MarleySpoon: add precautionary check for unexpected API URLs. #1069

jayaddison · 2024-04-19T16:22:30Z

Adds a sense-checking step to ensure that the API URL returned in the MarleySpoon script elements refers to a second-level-domain containing marleyspoon.

As far as I know, there's currently no standardized and machine-readable way to declare inter-related ownership of a group of distinct Internet domain names. I could be mistaken though; and if so, perhaps we could use that as a better alternative than checking for the brand name, as found in the scraper name.

jayaddison · 2024-04-19T16:35:35Z

After considering the implications of a comment I wrote at #1064 (comment) I thought it'd be worth checking our existing scrapers for the potential that requests could be made to unexpected domains, and MarleySpoon appeared as a possibility, so this changeset adds a safety measure against requests to API hosts that seem unrelated.

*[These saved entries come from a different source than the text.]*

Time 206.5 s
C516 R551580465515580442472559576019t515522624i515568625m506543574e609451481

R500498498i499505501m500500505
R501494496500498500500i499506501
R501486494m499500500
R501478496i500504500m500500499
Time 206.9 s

cc @jknndy @hhursev @strangetom for review

recipe_scrapers/marleyspoon.py

…-in-behaviour.

jayaddison · 2024-04-19T16:52:55Z

One more note: it should be possible to generalize this check so that it could apply to other scrapers too; I've attempted to write it in a way that would allow for that.

It's only written for MarleySpoon because that's the only place that I found where I felt that this problem could occur; in the other cases where we make multiple requests, as far as I can tell, we always use fully-qualified literal strings (with some allowance for templating) to define the request URL.

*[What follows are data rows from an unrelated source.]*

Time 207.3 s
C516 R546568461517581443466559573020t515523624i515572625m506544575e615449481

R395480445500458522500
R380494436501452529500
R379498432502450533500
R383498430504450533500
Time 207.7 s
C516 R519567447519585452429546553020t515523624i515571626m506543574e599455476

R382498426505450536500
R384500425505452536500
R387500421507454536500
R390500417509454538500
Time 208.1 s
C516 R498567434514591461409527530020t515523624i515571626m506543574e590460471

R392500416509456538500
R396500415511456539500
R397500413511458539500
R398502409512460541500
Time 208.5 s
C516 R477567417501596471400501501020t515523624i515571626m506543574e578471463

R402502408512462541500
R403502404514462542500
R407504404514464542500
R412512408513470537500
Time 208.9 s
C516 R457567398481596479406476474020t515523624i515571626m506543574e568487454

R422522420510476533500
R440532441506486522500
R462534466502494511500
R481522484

In addition, this problem can only currently affect legacy scrapers in the v14 branch of the codebase. That's not intended to be an argument to move to v15! We do lose functionality during that transition. But it helps to narrow the scrapers that should be checked for problems.

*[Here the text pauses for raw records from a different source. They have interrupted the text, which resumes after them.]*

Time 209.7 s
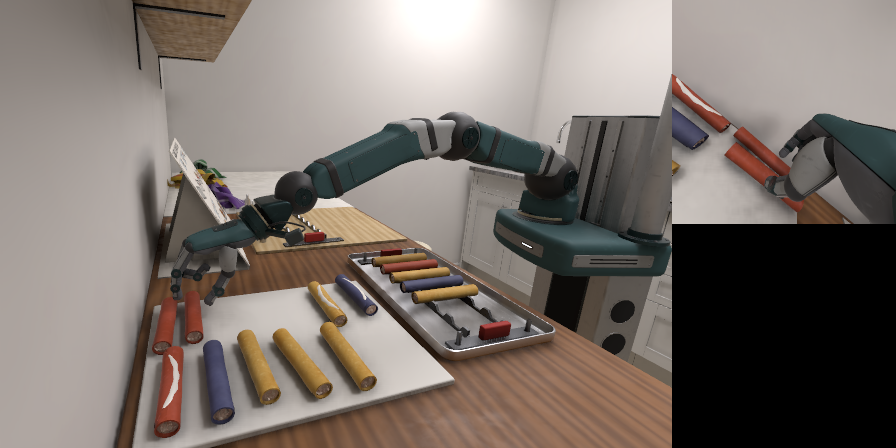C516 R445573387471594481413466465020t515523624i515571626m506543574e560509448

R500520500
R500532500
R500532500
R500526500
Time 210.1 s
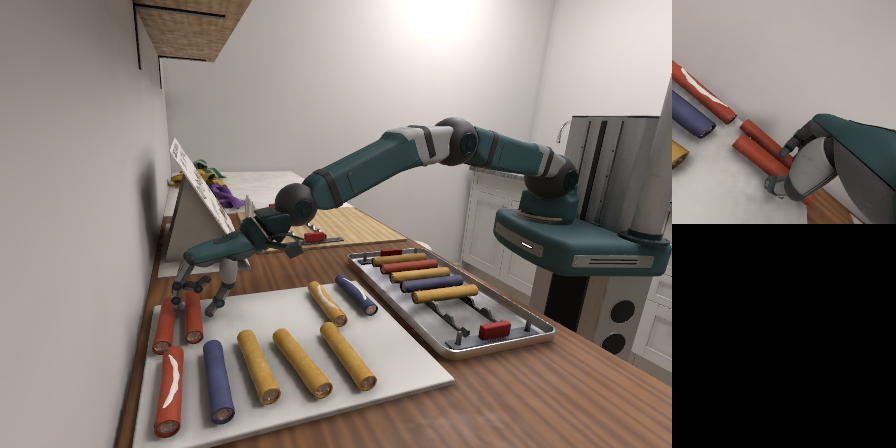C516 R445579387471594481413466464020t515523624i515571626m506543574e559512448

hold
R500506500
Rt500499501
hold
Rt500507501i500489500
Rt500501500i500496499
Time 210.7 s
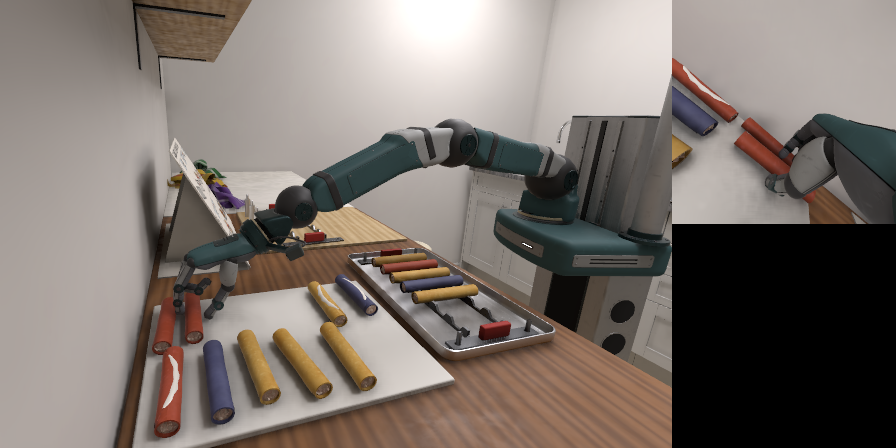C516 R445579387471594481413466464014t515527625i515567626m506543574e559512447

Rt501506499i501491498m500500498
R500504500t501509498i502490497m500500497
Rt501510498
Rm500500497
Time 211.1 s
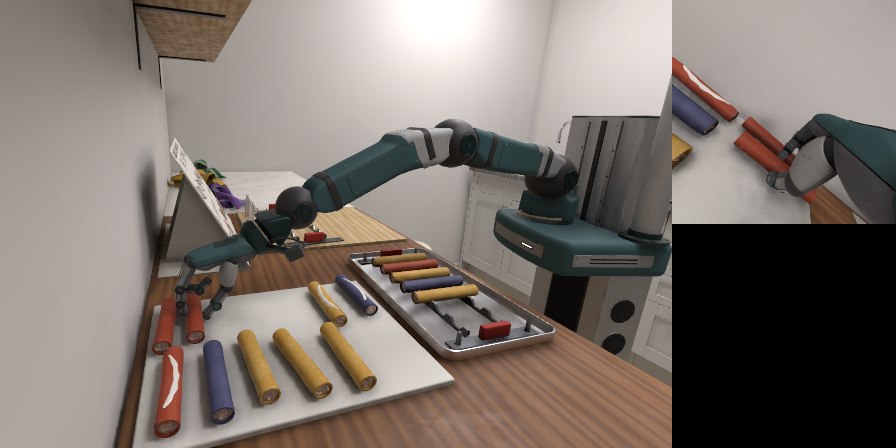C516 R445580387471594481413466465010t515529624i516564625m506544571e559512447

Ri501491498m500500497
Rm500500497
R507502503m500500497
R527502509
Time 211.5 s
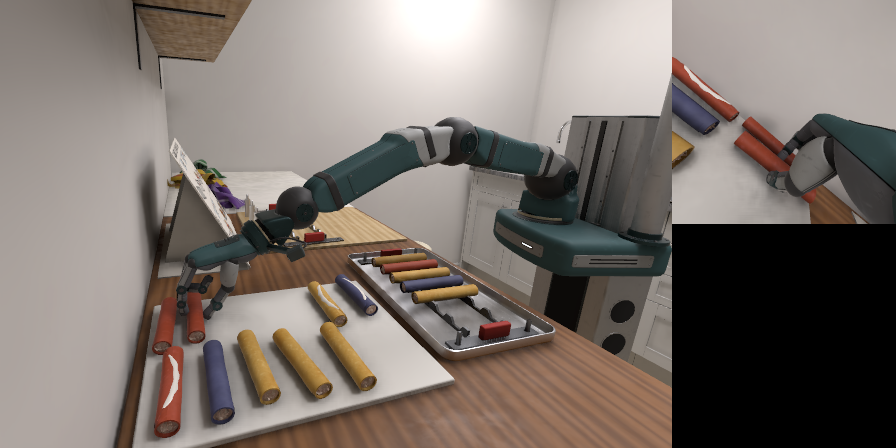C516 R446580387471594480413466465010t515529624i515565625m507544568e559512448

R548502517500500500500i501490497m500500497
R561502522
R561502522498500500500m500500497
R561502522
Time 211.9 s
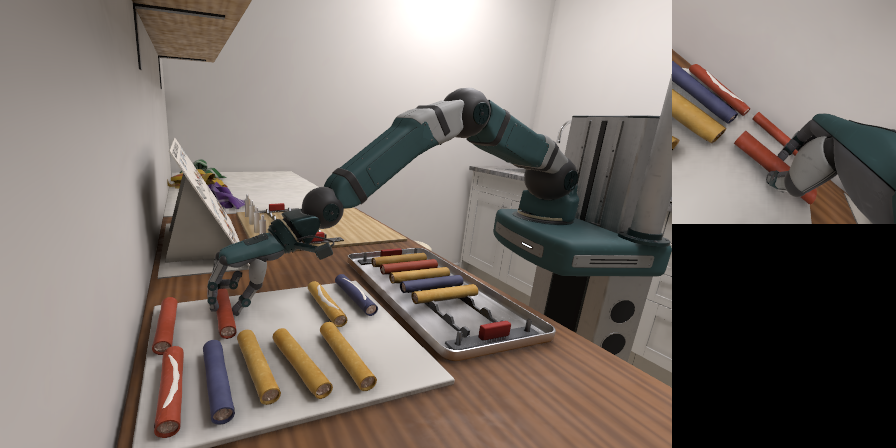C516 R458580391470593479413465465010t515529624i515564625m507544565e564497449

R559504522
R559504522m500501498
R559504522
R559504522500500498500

strangetom · 2024-04-19T17:50:45Z

Am I correct in thinking that for marleyspoon, the API calls are always to api.marleyspoon.com, even if the recipe URL is (for example) marleyspoon.de?

jayaddison · 2024-04-22T14:47:31Z

Am I correct in thinking that for marleyspoon, the API calls are always to api.marleyspoon.com, even if the recipe URL is (for example) marleyspoon.de?

@strangetom that does appear to be the case, yep. However, I'd be slightly reluctant to hard-code it, given that they've intentionally made it a variable in the page data. There are situations where doing that can allow for load-balancing / migrations / temporary maintenance by sending a portion of traffic to a different API endpoint, and it'd be nice to (safely) continue to respect that if we can.

jayaddison · 2024-04-22T14:52:41Z

Implementing Cross-Origin Resource Sharing adherence in the scraper could be another way to do this, in a more standards-compliant manner. I wasn't able to find any HTTP-client-side Python CORS libraries from a quick search (plenty of server-side ones), but perhaps there are some out there (or it might not be too onerous to implement basic support).

jayaddison · 2024-04-30T12:05:19Z

Alternatively perhaps we could check wheter the URL found in the JavaScript configuration corresponds to an entry in the SCRAPERS map for the same scraper instance?

Explained alternatively:

Input an html and org_url as usual.
Map org_url to a ScraperCls from SCRAPERS as usual.
If ScraperCls wants to make an additional HTTP request:
- Store the request URL in next_url.
- Map next_url to a NextScraperCls from SCRAPERS (as in step 2).
- Is NextScraperCls the same scraper as ScraperCls?
  - If so, allow the HTTP request to proceed.
  - If not, reject the HTTP request.

…her a request is valid or not.

…o originating-exception.

…, but avoids a circular import).

… host domain name.

…ommendations / requirements.

jayaddison · 2024-04-30T12:46:14Z

recipe_scrapers/marleyspoon.py

+        scraper_name = self.__class__.__name__
+        try:
+            next_url = urljoin(self.url, api_url)
+            host_name = get_host_name(next_url)
+            next_scraper = type(None)
+            # check: api.foo.xx.example, foo.xx.example, xx.example
+            while host_name and host_name.count("."):
+                next_scraper = SCRAPERS.get(host_name)
+                if next_scraper:
+                    break
+                _, host_name = host_name.split(".", 1)
+            if not isinstance(self, next_scraper):
+                msg = f"Attempted to scrape using {next_scraper} from {scraper_name}"
+                raise ValueError(msg)
+        except Exception as e:
+            raise RecipeScrapersExceptions(f"Unexpected API URL: {api_url}") from e


My attempt to translate this code into a natural-language description:

When scraping a website, ensure that any additional page requests are to hosts that belong to the set of domains supported by the scraper and its subclasses.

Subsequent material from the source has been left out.